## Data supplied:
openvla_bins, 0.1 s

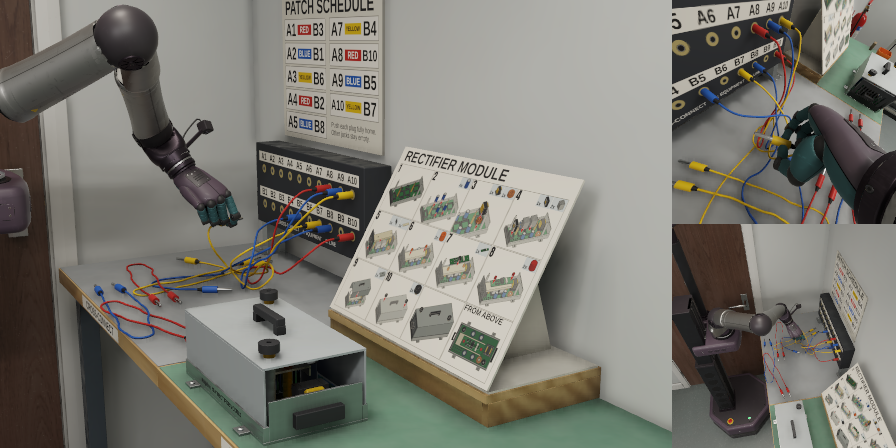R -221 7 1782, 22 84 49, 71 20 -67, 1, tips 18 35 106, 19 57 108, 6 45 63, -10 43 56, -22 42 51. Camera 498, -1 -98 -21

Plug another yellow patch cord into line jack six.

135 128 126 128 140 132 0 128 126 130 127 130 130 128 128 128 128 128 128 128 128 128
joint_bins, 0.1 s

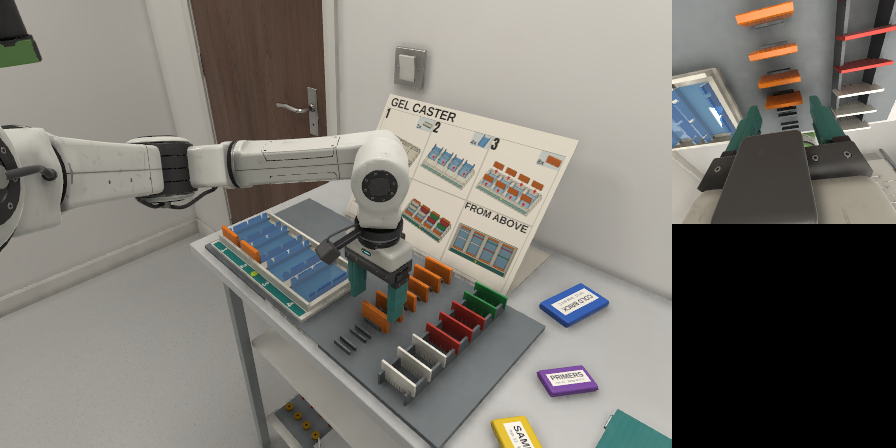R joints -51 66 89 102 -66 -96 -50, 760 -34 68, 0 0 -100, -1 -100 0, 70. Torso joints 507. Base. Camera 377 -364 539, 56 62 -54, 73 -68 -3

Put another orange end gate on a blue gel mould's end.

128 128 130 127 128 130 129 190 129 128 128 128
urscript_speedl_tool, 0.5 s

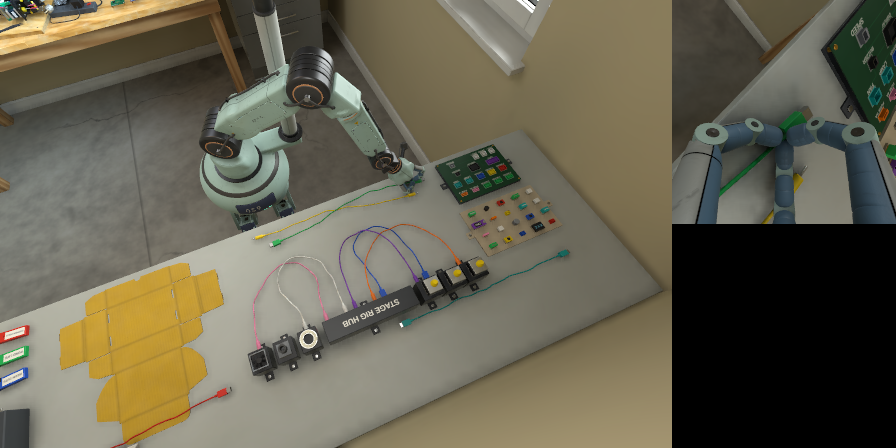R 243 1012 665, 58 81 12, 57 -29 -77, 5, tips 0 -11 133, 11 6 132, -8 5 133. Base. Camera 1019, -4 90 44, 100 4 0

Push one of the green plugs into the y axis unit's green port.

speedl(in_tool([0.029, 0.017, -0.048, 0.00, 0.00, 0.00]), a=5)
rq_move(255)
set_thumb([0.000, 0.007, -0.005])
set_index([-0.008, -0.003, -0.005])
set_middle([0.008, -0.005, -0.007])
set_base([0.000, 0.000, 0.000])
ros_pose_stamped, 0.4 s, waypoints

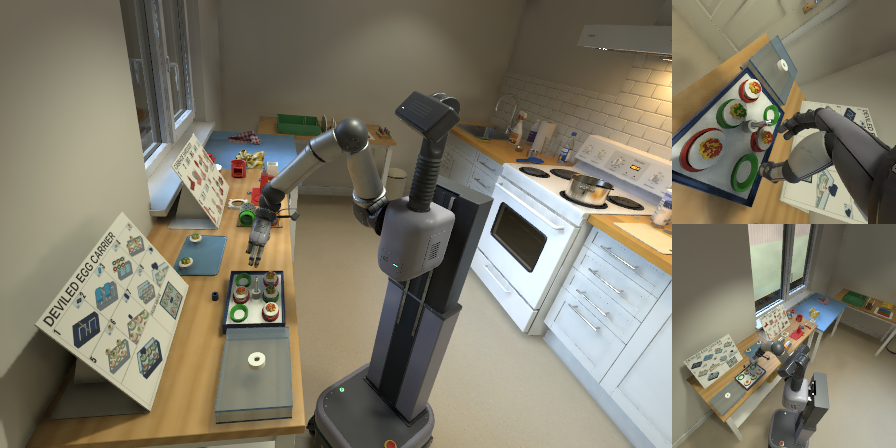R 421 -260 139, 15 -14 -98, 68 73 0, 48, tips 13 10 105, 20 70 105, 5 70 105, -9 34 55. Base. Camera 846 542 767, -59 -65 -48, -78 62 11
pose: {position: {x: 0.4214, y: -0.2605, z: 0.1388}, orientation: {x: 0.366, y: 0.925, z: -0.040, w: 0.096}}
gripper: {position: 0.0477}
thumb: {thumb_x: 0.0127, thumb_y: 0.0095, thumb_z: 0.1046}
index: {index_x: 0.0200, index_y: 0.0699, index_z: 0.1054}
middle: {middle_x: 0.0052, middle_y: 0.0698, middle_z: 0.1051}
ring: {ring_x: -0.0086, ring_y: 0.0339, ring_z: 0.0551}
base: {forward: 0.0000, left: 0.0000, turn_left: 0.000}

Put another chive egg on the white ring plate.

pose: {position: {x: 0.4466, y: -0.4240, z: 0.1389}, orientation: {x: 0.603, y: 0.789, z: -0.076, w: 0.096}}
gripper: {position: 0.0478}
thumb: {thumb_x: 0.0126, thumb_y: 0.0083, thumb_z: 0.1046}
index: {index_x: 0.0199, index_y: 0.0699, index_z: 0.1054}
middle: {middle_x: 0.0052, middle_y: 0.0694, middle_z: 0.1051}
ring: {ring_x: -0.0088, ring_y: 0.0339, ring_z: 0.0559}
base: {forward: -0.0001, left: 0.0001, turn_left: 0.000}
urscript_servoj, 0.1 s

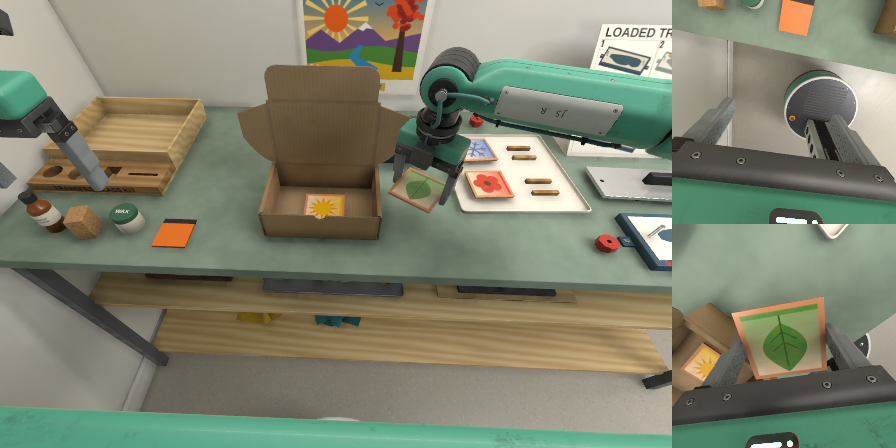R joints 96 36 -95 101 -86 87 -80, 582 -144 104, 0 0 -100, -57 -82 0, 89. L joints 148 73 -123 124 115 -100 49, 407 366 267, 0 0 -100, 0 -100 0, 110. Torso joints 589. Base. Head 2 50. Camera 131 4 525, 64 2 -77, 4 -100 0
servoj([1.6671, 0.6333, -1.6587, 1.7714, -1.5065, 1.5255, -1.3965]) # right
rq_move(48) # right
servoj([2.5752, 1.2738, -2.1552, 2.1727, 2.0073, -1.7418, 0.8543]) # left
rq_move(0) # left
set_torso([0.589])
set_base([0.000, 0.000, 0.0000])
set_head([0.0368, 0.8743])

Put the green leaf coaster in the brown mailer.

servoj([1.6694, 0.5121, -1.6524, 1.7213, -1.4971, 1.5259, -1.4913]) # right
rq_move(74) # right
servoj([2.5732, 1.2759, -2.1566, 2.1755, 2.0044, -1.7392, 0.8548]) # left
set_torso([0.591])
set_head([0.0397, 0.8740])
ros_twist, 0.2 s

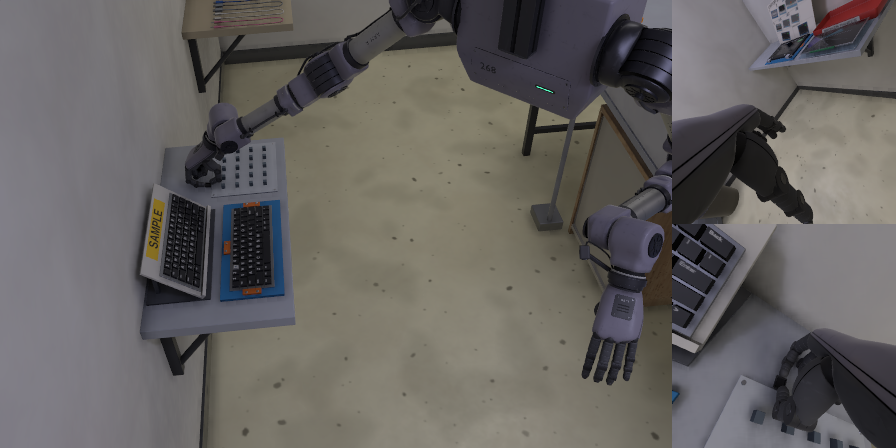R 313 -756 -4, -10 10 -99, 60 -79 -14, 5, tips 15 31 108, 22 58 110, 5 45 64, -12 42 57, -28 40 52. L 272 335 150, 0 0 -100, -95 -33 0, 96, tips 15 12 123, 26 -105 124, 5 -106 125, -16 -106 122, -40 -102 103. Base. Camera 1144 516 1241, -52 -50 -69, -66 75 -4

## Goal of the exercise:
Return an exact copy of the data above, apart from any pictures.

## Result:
openvla_bins, 0.1 s

R -221 7 1782, 22 84 49, 71 20 -67, 1, tips 18 35 106, 19 57 108, 6 45 63, -10 43 56, -22 42 51. Camera 498, -1 -98 -21

Plug another yellow patch cord into line jack six.

135 128 126 128 140 132 0 128 126 130 127 130 130 128 128 128 128 128 128 128 128 128
joint_bins, 0.1 s

R joints -51 66 89 102 -66 -96 -50, 760 -34 68, 0 0 -100, -1 -100 0, 70. Torso joints 507. Base. Camera 377 -364 539, 56 62 -54, 73 -68 -3

Put another orange end gate on a blue gel mould's end.

128 128 130 127 128 130 129 190 129 128 128 128
urscript_speedl_tool, 0.5 s

R 243 1012 665, 58 81 12, 57 -29 -77, 5, tips 0 -11 133, 11 6 132, -8 5 133. Base. Camera 1019, -4 90 44, 100 4 0

Push one of the green plugs into the y axis unit's green port.

speedl(in_tool([0.029, 0.017, -0.048, 0.00, 0.00, 0.00]), a=5)
rq_move(255)
set_thumb([0.000, 0.007, -0.005])
set_index([-0.008, -0.003, -0.005])
set_middle([0.008, -0.005, -0.007])
set_base([0.000, 0.000, 0.000])
ros_pose_stamped, 0.4 s, waypoints

R 421 -260 139, 15 -14 -98, 68 73 0, 48, tips 13 10 105, 20 70 105, 5 70 105, -9 34 55. Base. Camera 846 542 767, -59 -65 -48, -78 62 11
pose: {position: {x: 0.4214, y: -0.2605, z: 0.1388}, orientation: {x: 0.366, y: 0.925, z: -0.040, w: 0.096}}
gripper: {position: 0.0477}
thumb: {thumb_x: 0.0127, thumb_y: 0.0095, thumb_z: 0.1046}
index: {index_x: 0.0200, index_y: 0.0699, index_z: 0.1054}
middle: {middle_x: 0.0052, middle_y: 0.0698, middle_z: 0.1051}
ring: {ring_x: -0.0086, ring_y: 0.0339, ring_z: 0.0551}
base: {forward: 0.0000, left: 0.0000, turn_left: 0.000}

Put another chive egg on the white ring plate.

pose: {position: {x: 0.4466, y: -0.4240, z: 0.1389}, orientation: {x: 0.603, y: 0.789, z: -0.076, w: 0.096}}
gripper: {position: 0.0478}
thumb: {thumb_x: 0.0126, thumb_y: 0.0083, thumb_z: 0.1046}
index: {index_x: 0.0199, index_y: 0.0699, index_z: 0.1054}
middle: {middle_x: 0.0052, middle_y: 0.0694, middle_z: 0.1051}
ring: {ring_x: -0.0088, ring_y: 0.0339, ring_z: 0.0559}
base: {forward: -0.0001, left: 0.0001, turn_left: 0.000}
urscript_servoj, 0.1 s

R joints 96 36 -95 101 -86 87 -80, 582 -144 104, 0 0 -100, -57 -82 0, 89. L joints 148 73 -123 124 115 -100 49, 407 366 267, 0 0 -100, 0 -100 0, 110. Torso joints 589. Base. Head 2 50. Camera 131 4 525, 64 2 -77, 4 -100 0
servoj([1.6671, 0.6333, -1.6587, 1.7714, -1.5065, 1.5255, -1.3965]) # right
rq_move(48) # right
servoj([2.5752, 1.2738, -2.1552, 2.1727, 2.0073, -1.7418, 0.8543]) # left
rq_move(0) # left
set_torso([0.589])
set_base([0.000, 0.000, 0.0000])
set_head([0.0368, 0.8743])

Put the green leaf coaster in the brown mailer.

servoj([1.6694, 0.5121, -1.6524, 1.7213, -1.4971, 1.5259, -1.4913]) # right
rq_move(74) # right
servoj([2.5732, 1.2759, -2.1566, 2.1755, 2.0044, -1.7392, 0.8548]) # left
set_torso([0.591])
set_head([0.0397, 0.8740])
ros_twist, 0.2 s

R 313 -756 -4, -10 10 -99, 60 -79 -14, 5, tips 15 31 108, 22 58 110, 5 45 64, -12 42 57, -28 40 52. L 272 335 150, 0 0 -100, -95 -33 0, 96, tips 15 12 123, 26 -105 124, 5 -106 125, -16 -106 122, -40 -102 103. Base. Camera 1144 516 1241, -52 -50 -69, -66 75 -4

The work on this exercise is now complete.